Deus, pátria e família: aspectos de sensibilização das narrativas

Ler e analisar histórias comovedoras e traumáticas, sem deturpar sua essência, é um desafio para o pesquisador. Assim, optou-se por dar voz às narrativas desses homens, mulheres, jovens e idosos, deslocados e refugiados, reproduzindo-as na íntegra, traduzidas ao português – abstendo-se de falar por eles, mas a partir deles.

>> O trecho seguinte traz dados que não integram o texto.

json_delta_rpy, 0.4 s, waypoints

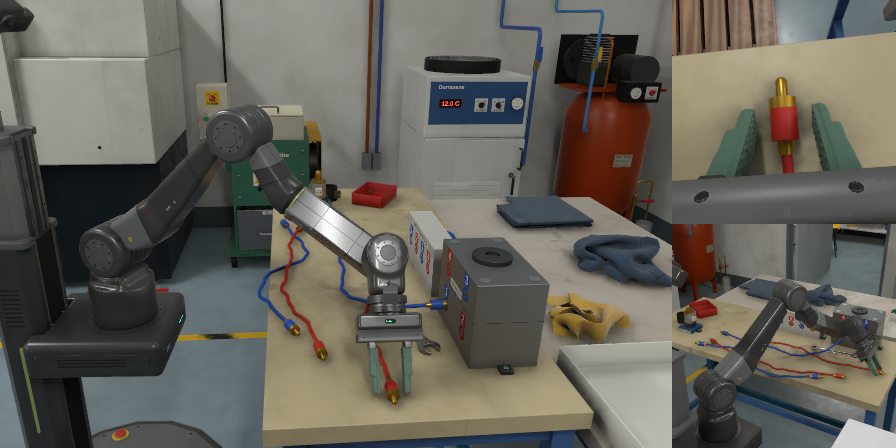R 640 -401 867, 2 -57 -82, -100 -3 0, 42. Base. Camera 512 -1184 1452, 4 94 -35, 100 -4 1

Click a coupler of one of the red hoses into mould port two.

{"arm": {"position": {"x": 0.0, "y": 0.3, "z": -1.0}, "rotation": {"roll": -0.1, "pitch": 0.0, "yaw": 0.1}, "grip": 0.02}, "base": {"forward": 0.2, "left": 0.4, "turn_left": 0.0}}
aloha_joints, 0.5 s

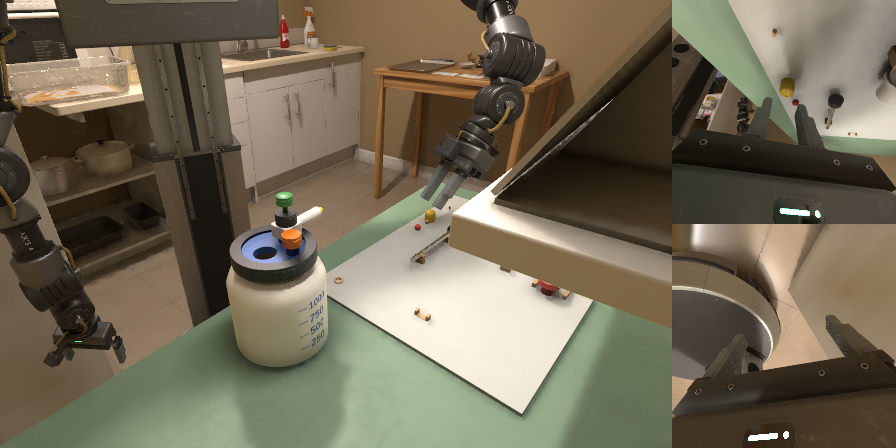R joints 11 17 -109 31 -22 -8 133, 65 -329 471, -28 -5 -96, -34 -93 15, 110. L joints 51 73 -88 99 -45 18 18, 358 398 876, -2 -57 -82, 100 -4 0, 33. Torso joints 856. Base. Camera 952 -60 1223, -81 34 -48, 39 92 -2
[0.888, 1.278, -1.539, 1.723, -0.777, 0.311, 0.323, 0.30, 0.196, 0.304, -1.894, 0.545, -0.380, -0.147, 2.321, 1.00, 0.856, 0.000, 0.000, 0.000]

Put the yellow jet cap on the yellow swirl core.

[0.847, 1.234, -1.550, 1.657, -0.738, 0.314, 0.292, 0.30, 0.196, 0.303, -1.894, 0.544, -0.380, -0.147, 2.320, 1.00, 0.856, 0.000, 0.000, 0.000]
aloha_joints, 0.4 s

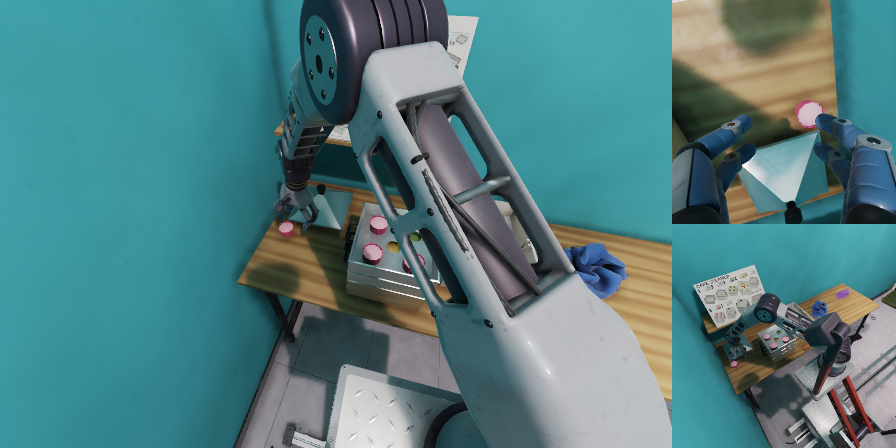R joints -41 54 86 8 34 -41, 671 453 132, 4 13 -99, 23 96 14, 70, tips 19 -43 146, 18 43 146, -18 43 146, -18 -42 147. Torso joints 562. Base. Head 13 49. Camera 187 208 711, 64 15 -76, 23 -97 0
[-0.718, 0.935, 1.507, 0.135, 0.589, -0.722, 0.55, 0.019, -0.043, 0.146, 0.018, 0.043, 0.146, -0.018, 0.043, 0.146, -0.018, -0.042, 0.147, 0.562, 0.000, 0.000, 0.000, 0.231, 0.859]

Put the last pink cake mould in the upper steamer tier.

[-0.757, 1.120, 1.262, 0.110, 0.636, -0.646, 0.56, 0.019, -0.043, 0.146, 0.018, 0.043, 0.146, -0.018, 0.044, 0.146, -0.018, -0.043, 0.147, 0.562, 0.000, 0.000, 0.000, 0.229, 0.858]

Conforme já exposto, a condição de deslocado/refugiado é anômala na vida desses sujeitos e impacta diretamente na sua concepção de ser humano e de seus valores éticos e morais. Partindo de seu lugar de fala, o ato de “pedir” ajuda, acionando redes familiares, sociais e assistenciais, é por si só humilhante. A decisão e o ato de escrever uma carta subjaz a percepção subjetiva de “mendicância” e, por extensão, remete a um sentimento de humilhação, ferindo o orgulho próprio de provedor de si e de sua prole.8 Como artifício para atenuar o ego ferido, o remetente assegurava tratar-se de pessoa com boas referências e antecedentes, empurrado à margem da sociedade pelos desdobramentos do contexto pós-guerra. “A grande necessidade me obriga a dirigir um pedido a você”, escreveu Benno Eisenheim, morador de Behringen (uma parte do município de Bispingen, no distrito de Heidekreis, na Baixa Saxônia), em 2 de fevereiro de 1948. Justificado o contexto da escrita e sem destinatário predefinido, narra a tragédia familiar:

Sou um refugiado do Leste [Ostflüchtling] e recentemente retornei de [um campo de] prisioneiro de guerra inglês. Minha esposa e seus cinco filhos fugiram dos russos em janeiro de 1945 e não puderam levar nada com eles. A miséria e a necessidade são grandes, tanto as crianças como nós não temos nada em nosso corpo, as crianças são subnutridas. Temos fé e esperamos que você cuide de nós (Eisenheim, 2 fev. 1948).9

Na ausência de vínculos familiares ou redes sociais no exterior, os deslocados/refugiados utilizam outras estratégias para sensibilizar o potencial leitor da missiva, como o seu vínculo pátrio – Unsere Heimat ist Westpreussen (Nossa Heimat é a Prússia Ocidental) –, remetendo à sua pátria de origem, da qual foram expulsos ou deslocados, e à sua presença provisória e temporária em terras estranhas. Em outros casos, na falta de um interlocutor, acionam o pertencimento religioso como elo.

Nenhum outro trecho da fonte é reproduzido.